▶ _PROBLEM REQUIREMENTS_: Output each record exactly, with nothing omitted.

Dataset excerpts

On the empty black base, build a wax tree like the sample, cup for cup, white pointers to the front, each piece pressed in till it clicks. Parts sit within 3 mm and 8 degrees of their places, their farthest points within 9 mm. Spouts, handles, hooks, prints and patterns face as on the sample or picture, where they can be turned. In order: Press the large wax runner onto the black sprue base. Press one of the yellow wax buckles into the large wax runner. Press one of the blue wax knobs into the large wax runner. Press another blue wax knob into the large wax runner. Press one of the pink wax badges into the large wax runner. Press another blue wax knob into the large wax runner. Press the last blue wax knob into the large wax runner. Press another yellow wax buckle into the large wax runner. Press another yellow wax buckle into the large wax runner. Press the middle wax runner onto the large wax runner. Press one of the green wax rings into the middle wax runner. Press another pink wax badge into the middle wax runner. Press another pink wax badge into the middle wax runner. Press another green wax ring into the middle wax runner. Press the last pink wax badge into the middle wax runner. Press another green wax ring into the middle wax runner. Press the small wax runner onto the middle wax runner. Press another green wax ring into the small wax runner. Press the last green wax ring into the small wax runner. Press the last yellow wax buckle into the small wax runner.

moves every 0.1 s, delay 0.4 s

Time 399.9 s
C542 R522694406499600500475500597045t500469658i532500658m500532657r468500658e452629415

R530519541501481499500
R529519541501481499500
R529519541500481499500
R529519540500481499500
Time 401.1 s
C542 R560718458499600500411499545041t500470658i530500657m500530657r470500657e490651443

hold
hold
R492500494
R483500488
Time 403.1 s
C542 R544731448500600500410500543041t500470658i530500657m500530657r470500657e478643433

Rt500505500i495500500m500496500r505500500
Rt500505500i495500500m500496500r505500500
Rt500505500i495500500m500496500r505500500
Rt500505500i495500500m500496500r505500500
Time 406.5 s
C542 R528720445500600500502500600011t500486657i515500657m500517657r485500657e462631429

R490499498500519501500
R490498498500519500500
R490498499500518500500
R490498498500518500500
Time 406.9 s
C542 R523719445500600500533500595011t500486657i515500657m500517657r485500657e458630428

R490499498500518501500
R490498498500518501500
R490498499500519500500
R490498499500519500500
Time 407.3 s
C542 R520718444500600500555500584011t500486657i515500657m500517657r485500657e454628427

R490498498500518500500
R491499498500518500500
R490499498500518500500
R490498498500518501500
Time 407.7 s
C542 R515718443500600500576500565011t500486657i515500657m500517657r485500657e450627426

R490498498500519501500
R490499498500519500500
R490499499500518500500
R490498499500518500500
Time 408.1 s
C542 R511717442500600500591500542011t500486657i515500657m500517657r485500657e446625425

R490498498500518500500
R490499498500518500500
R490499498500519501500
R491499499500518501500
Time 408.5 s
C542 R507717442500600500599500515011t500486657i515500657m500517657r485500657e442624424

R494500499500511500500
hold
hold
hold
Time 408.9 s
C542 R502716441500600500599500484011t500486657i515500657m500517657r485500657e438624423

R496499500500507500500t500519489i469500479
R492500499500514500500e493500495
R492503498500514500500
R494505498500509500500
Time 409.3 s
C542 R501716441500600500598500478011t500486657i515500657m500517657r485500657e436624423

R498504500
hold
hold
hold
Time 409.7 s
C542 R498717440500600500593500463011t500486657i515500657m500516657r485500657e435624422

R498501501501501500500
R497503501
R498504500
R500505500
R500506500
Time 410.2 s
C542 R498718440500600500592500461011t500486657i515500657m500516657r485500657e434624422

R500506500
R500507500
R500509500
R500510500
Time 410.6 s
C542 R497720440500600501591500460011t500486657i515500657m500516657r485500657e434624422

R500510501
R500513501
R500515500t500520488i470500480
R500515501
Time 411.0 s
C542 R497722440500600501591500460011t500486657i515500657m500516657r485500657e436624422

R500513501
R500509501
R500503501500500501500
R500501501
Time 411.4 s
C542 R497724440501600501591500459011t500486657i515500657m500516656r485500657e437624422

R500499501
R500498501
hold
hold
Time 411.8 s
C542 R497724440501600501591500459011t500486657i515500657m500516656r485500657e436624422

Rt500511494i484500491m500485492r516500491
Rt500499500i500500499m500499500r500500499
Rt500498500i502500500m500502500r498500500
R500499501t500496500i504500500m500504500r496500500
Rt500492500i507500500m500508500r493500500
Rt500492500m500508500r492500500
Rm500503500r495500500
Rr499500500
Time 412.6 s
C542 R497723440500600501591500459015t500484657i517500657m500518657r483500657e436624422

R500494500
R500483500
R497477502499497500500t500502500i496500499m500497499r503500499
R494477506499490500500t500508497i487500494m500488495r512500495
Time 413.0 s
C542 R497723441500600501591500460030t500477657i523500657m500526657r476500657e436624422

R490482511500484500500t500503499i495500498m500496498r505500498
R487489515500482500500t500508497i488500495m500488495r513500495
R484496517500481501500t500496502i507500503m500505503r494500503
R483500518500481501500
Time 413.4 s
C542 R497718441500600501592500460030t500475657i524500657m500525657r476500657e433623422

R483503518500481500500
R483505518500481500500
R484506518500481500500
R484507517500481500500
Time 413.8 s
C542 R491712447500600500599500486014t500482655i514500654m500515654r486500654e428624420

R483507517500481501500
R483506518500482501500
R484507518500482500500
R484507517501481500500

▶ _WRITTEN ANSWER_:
On the empty black base, build a wax tree like the sample, cup for cup, white pointers to the front, each piece pressed in till it clicks. Parts sit within 3 mm and 8 degrees of their places, their farthest points within 9 mm. Spouts, handles, hooks, prints and patterns face as on the sample or picture, where they can be turned. In order: Press the large wax runner onto the black sprue base. Press one of the yellow wax buckles into the large wax runner. Press one of the blue wax knobs into the large wax runner. Press another blue wax knob into the large wax runner. Press one of the pink wax badges into the large wax runner. Press another blue wax knob into the large wax runner. Press the last blue wax knob into the large wax runner. Press another yellow wax buckle into the large wax runner. Press another yellow wax buckle into the large wax runner. Press the middle wax runner onto the large wax runner. Press one of the green wax rings into the middle wax runner. Press another pink wax badge into the middle wax runner. Press another pink wax badge into the middle wax runner. Press another green wax ring into the middle wax runner. Press the last pink wax badge into the middle wax runner. Press another green wax ring into the middle wax runner. Press the small wax runner onto the middle wax runner. Press another green wax ring into the small wax runner. Press the last green wax ring into the small wax runner. Press the last yellow wax buckle into the small wax runner.

moves every 0.1 s, delay 0.4 s

Time 399.9 s
C542 R522694406499600500475500597045t500469658i532500658m500532657r468500658e452629415

R530519541501481499500
R529519541501481499500
R529519541500481499500
R529519540500481499500
Time 401.1 s
C542 R560718458499600500411499545041t500470658i530500657m500530657r470500657e490651443

hold
hold
R492500494
R483500488
Time 403.1 s
C542 R544731448500600500410500543041t500470658i530500657m500530657r470500657e478643433

Rt500505500i495500500m500496500r505500500
Rt500505500i495500500m500496500r505500500
Rt500505500i495500500m500496500r505500500
Rt500505500i495500500m500496500r505500500
Time 406.5 s
C542 R528720445500600500502500600011t500486657i515500657m500517657r485500657e462631429

R490499498500519501500
R490498498500519500500
R490498499500518500500
R490498498500518500500
Time 406.9 s
C542 R523719445500600500533500595011t500486657i515500657m500517657r485500657e458630428

R490499498500518501500
R490498498500518501500
R490498499500519500500
R490498499500519500500
Time 407.3 s
C542 R520718444500600500555500584011t500486657i515500657m500517657r485500657e454628427

R490498498500518500500
R491499498500518500500
R490499498500518500500
R490498498500518501500
Time 407.7 s
C542 R515718443500600500576500565011t500486657i515500657m500517657r485500657e450627426

R490498498500519501500
R490499498500519500500
R490499499500518500500
R490498499500518500500
Time 408.1 s
C542 R511717442500600500591500542011t500486657i515500657m500517657r485500657e446625425

R490498498500518500500
R490499498500518500500
R490499498500519501500
R491499499500518501500
Time 408.5 s
C542 R507717442500600500599500515011t500486657i515500657m500517657r485500657e442624424

R494500499500511500500
hold
hold
hold
Time 408.9 s
C542 R502716441500600500599500484011t500486657i515500657m500517657r485500657e438624423

R496499500500507500500t500519489i469500479
R492500499500514500500e493500495
R492503498500514500500
R494505498500509500500
Time 409.3 s
C542 R501716441500600500598500478011t500486657i515500657m500517657r485500657e436624423

R498504500
hold
hold
hold
Time 409.7 s
C542 R498717440500600500593500463011t500486657i515500657m500516657r485500657e435624422

R498501501501501500500
R497503501
R498504500
R500505500
R500506500
Time 410.2 s
C542 R498718440500600500592500461011t500486657i515500657m500516657r485500657e434624422

R500506500
R500507500
R500509500
R500510500
Time 410.6 s
C542 R497720440500600501591500460011t500486657i515500657m500516657r485500657e434624422

R500510501
R500513501
R500515500t500520488i470500480
R500515501
Time 411.0 s
C542 R497722440500600501591500460011t500486657i515500657m500516657r485500657e436624422

R500513501
R500509501
R500503501500500501500
R500501501
Time 411.4 s
C542 R497724440501600501591500459011t500486657i515500657m500516656r485500657e437624422

R500499501
R500498501
hold
hold
Time 411.8 s
C542 R497724440501600501591500459011t500486657i515500657m500516656r485500657e436624422

Rt500511494i484500491m500485492r516500491
Rt500499500i500500499m500499500r500500499
Rt500498500i502500500m500502500r498500500
R500499501t500496500i504500500m500504500r496500500
Rt500492500i507500500m500508500r493500500
Rt500492500m500508500r492500500
Rm500503500r495500500
Rr499500500
Time 412.6 s
C542 R497723440500600501591500459015t500484657i517500657m500518657r483500657e436624422

R500494500
R500483500
R497477502499497500500t500502500i496500499m500497499r503500499
R494477506499490500500t500508497i487500494m500488495r512500495
Time 413.0 s
C542 R497723441500600501591500460030t500477657i523500657m500526657r476500657e436624422

R490482511500484500500t500503499i495500498m500496498r505500498
R487489515500482500500t500508497i488500495m500488495r513500495
R484496517500481501500t500496502i507500503m500505503r494500503
R483500518500481501500
Time 413.4 s
C542 R497718441500600501592500460030t500475657i524500657m500525657r476500657e433623422

R483503518500481500500
R483505518500481500500
R484506518500481500500
R484507517500481500500
Time 413.8 s
C542 R491712447500600500599500486014t500482655i514500654m500515654r486500654e428624420

R483507517500481501500
R483506518500482501500
R484507518500482500500
R484507517501481500500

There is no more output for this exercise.